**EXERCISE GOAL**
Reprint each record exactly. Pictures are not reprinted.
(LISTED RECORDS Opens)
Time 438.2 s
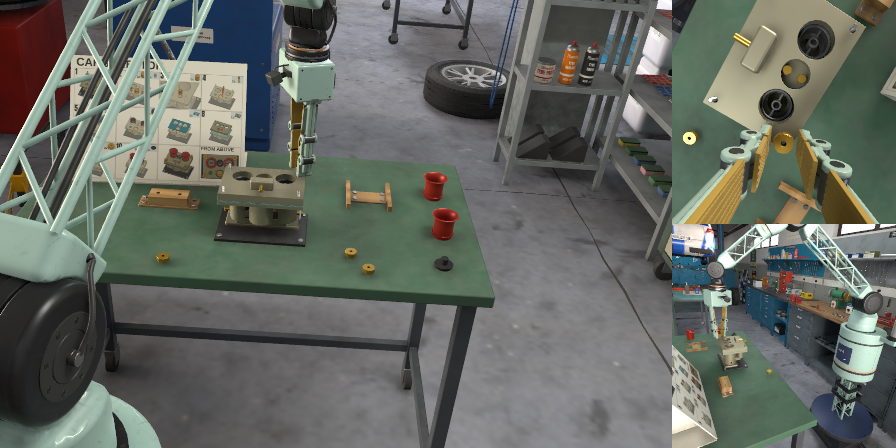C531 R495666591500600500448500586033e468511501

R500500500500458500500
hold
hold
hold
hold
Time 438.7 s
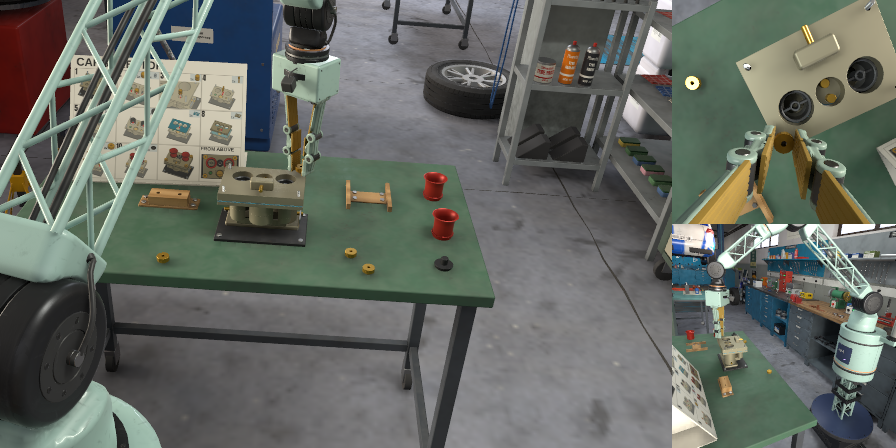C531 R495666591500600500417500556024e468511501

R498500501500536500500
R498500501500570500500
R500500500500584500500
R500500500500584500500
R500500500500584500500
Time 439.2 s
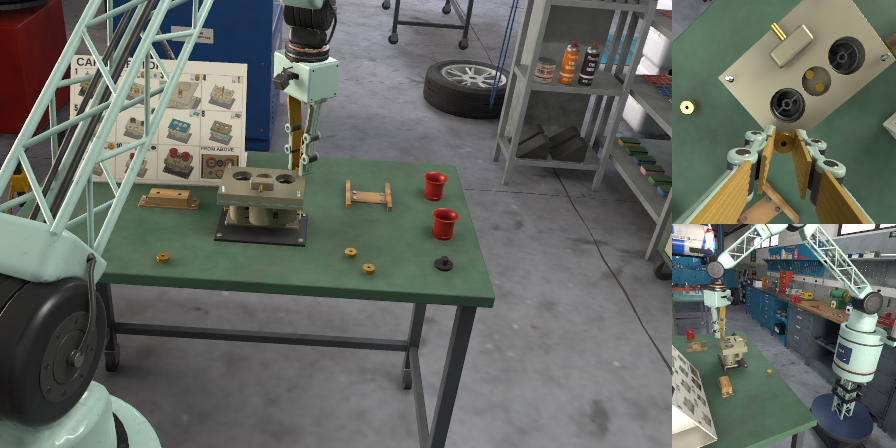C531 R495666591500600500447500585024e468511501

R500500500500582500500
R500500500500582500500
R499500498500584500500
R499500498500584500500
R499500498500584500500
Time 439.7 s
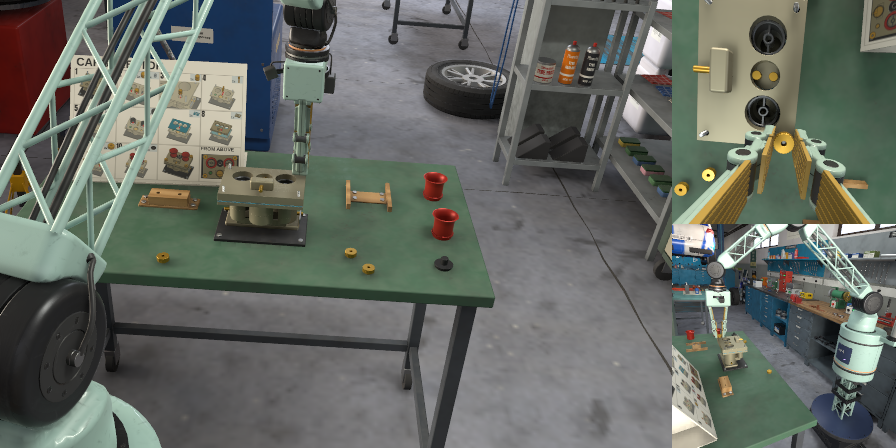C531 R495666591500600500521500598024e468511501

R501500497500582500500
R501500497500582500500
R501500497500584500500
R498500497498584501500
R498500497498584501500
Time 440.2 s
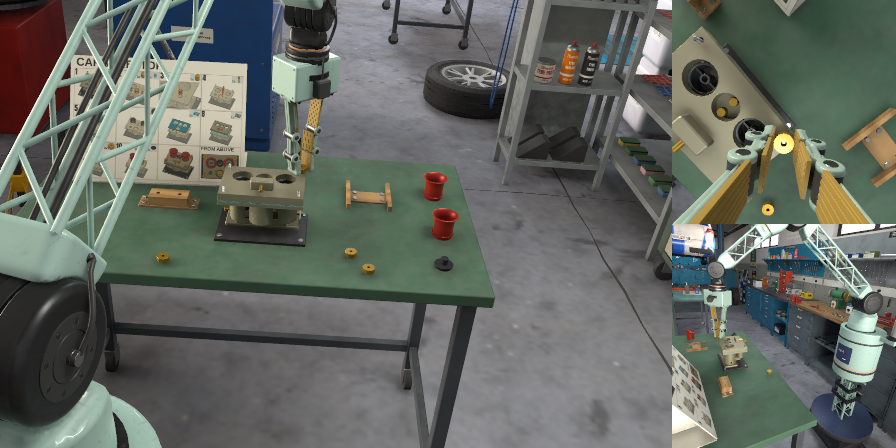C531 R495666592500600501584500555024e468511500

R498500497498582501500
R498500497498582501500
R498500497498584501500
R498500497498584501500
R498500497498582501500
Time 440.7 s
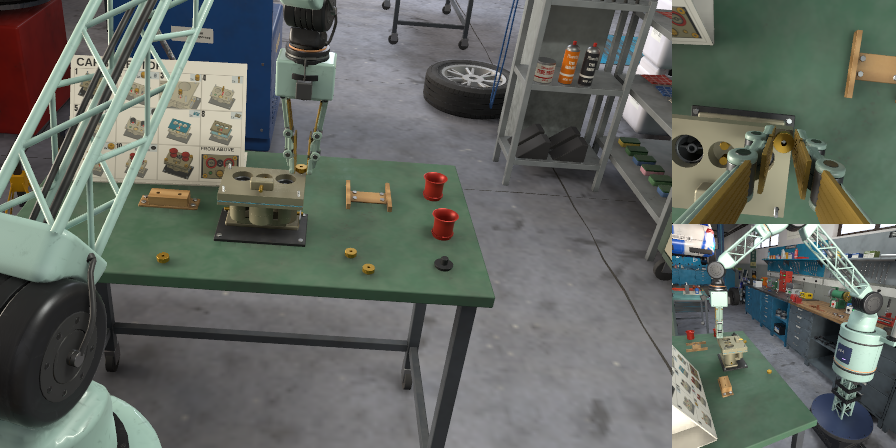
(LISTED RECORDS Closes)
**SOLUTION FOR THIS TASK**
Time 438.2 s
C531 R495666591500600500448500586033e468511501

R500500500500458500500
hold
hold
hold
hold
Time 438.7 s
C531 R495666591500600500417500556024e468511501

R498500501500536500500
R498500501500570500500
R500500500500584500500
R500500500500584500500
R500500500500584500500
Time 439.2 s
C531 R495666591500600500447500585024e468511501

R500500500500582500500
R500500500500582500500
R499500498500584500500
R499500498500584500500
R499500498500584500500
Time 439.7 s
C531 R495666591500600500521500598024e468511501

R501500497500582500500
R501500497500582500500
R501500497500584500500
R498500497498584501500
R498500497498584501500
Time 440.2 s
C531 R495666592500600501584500555024e468511500

R498500497498582501500
R498500497498582501500
R498500497498584501500
R498500497498584501500
R498500497498582501500
Time 440.7 s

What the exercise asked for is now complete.